Order Code RS22962
September 29, 2008
The U.S. Financial Crisis: Lessons From
Sweden
James K. Jackson
Specialist in International Trade and Finance
Foreign Affairs, Defense, and Trade Division
Summary
In the early 1990s, Sweden faced a banking and exchange rate crisis that led it to
rescue banks that had experienced large losses on their balance sheets and that
threatened a collapse of the banking system. Some analysts and others argue that
Sweden’s experience could provide useful lessons for the execution and implementation
of the Emergency Economic Stabilization Act of 20081. The banking crisis facing the
United States is unique, so there are no exact parallels from which to draw templates.

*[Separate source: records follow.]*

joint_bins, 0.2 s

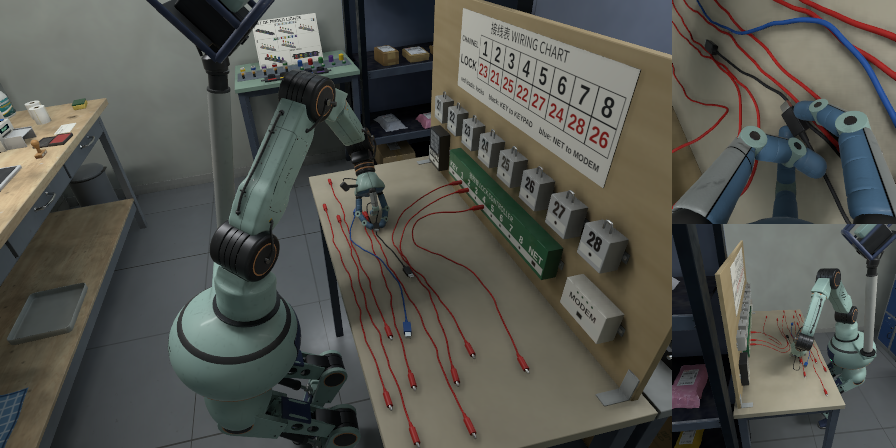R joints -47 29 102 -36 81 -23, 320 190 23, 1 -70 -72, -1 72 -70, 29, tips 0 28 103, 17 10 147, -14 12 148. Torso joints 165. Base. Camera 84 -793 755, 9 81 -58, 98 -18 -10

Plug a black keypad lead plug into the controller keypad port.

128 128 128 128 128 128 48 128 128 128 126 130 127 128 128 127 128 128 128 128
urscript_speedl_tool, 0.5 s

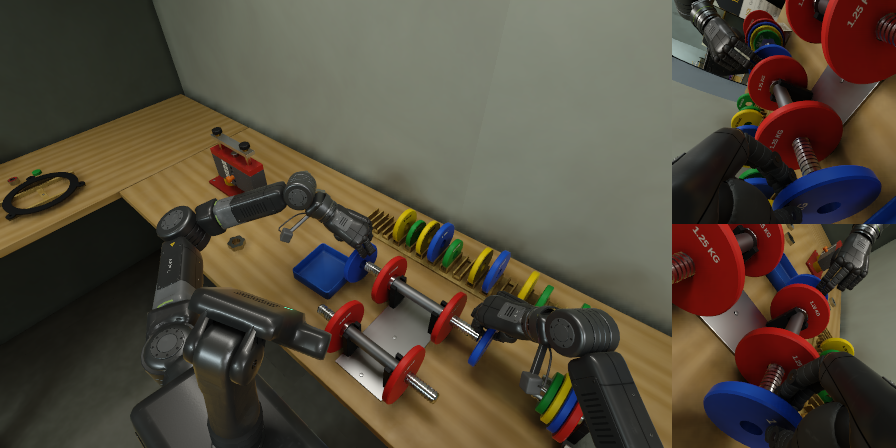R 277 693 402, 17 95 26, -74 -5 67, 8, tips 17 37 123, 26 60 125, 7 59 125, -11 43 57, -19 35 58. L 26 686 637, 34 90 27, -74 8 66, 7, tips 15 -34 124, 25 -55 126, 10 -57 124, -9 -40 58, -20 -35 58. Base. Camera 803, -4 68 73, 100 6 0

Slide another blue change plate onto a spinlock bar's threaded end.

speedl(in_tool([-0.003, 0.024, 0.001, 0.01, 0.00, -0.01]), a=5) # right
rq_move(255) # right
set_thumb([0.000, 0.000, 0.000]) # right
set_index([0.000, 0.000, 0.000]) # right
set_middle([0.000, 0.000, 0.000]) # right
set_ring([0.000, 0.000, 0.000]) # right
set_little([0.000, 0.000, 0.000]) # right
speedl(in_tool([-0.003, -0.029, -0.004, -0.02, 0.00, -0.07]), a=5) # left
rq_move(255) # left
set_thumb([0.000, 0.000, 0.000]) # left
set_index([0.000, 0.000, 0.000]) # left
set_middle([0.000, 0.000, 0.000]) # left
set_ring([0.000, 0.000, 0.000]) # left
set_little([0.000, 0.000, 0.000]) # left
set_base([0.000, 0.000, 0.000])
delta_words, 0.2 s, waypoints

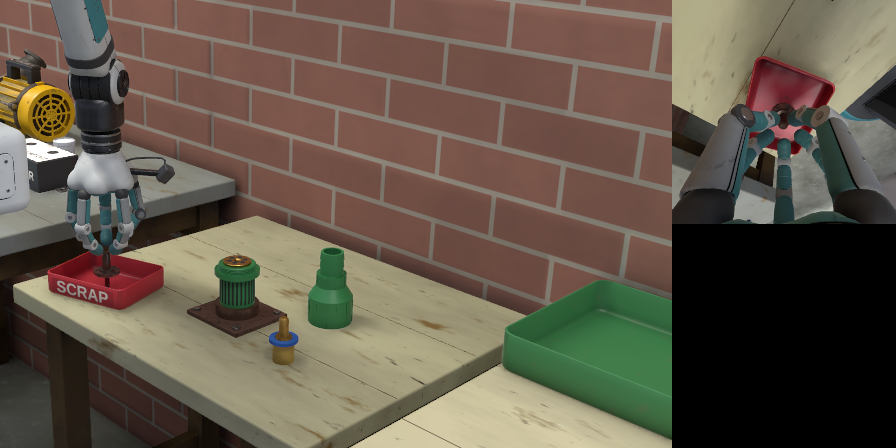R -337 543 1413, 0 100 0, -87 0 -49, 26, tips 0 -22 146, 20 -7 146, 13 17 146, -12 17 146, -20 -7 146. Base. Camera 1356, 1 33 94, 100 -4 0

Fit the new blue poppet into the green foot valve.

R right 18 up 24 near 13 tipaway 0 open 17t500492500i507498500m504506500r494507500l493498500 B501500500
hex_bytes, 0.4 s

Sweden’s experience, however, represents a case study in how a systemic banking crisis
was resolved in a developed country with democratic institutions. The Swedish central
bank separated out good assets, which it left to the banks to oversee from bad assets,
which it placed in a separate agency with broad authority to work out debt problems or
to liquidate assets. Four lessons that emerged form Sweden’s experience are: 1) the
process must be transparent; 2) the resolution agency must be politically and financially
independent; 3) market discipline must be maintained; and 4) there must be a plan to
jump-start credit flows in the financial system. This report provides an overview of the
Swedish banking crisis and an explanation of the measures Sweden used to restore its
banking system to health. This report will not be updated.
Background
Sweden’s banking crisis grew slowly over time and was the result of a number of
policy decisions2. In particular, the crisis arose from a set of economic policies that
attempted to: 1) support Sweden’s fixed exchange rate policy, 2) deregulate the financial
sector, 3) expand credit, and 4) provide low-cost loans for residential purchases and for
1 Dougherty, Carter, Stopping a Financial Crisis, The Swedish Way, The New York Times,
September 23, 2008; Purvis, Andrew, Sweden’s Model Approach to Financial Disaster, Time,
September 24, 2008.
2 Englund, Peter, The Swedish Banking Crisis: Roots and Consequences, Oxford Review of
Economic Policy,
Autumn 1999. P. 80-97.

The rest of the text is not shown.